As a college student, for the sake of your grade, you often submit to do many assignments that you would rather not partake in. One such assignment was the literary deconstruction of a 20th century poem.

In the renaissance, when the classical works were rediscovered, you only had the works to interpret from. You judged form and substance to gain what the author was trying to convey, and you wrote an essay on your findings. Most 20th century authors are still alive or have written later works to clarify just exactly what they wanted to say. However you occasionally come across authors, such as Bob, with works that say exactly what they mean. Yet this relic of the renaissance tortures students to this very day.

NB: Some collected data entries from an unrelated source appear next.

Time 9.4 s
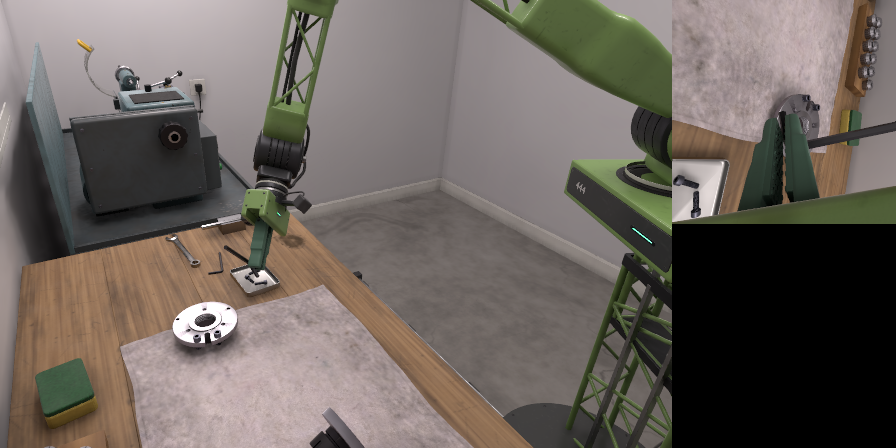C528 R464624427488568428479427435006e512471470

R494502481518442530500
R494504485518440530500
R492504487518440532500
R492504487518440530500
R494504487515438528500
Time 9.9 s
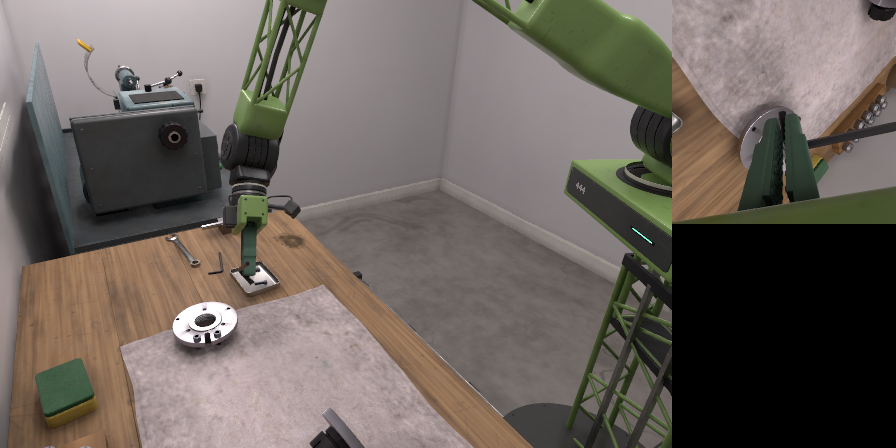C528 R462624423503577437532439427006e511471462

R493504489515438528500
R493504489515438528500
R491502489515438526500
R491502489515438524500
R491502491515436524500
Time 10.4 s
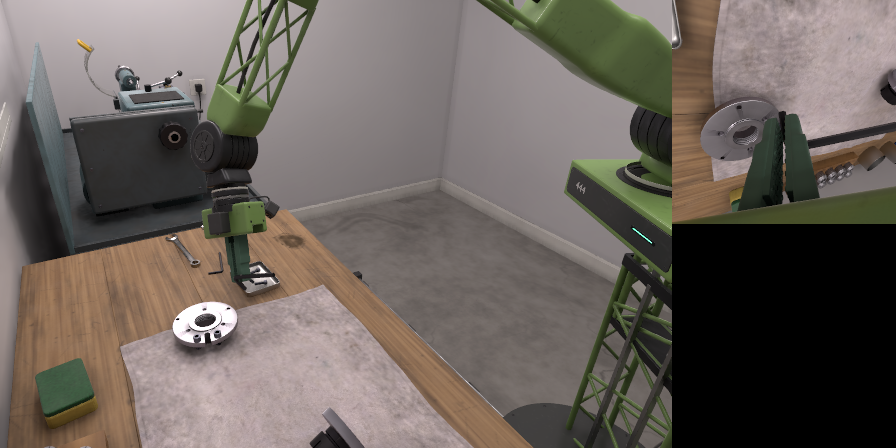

A few weeks back when the majority of the articles were Bob’s, I performed a readability test on the blog and I found that the ease of reading was on par with popular novels. This astounded me, since the same index said my writing was as easy to read as an academic paper. I started searching his books and articles for ideas and maybe find a way to help make my writing easier to read.

Bob says that it takes practice. I believe him but I wonder just how much Mephistophilis had to do with it.

Right now, I’m in the process of reading “A Plague on Both Your Houses” and two things have jumped out at me. The first is that Bob has been saying roughly the same thing for thirty some odd years. The second is the form and evolution of his style of writing.

Plauge, as far as formating goes, it is the antithesis to WOL. The paragraphs are long and there are no line breaks, which help to keep the eye from wandering. However, I found the tone of the book to be a bit more forceful. direct. energetic. Bob before he was tired.

WOL has a house style that is unique. For a decade the house style has been the same; short sentances, short paragraphs, lots of line breaks. Bob did this because he found that unorthodox writing styles help capture the attention of the reader better.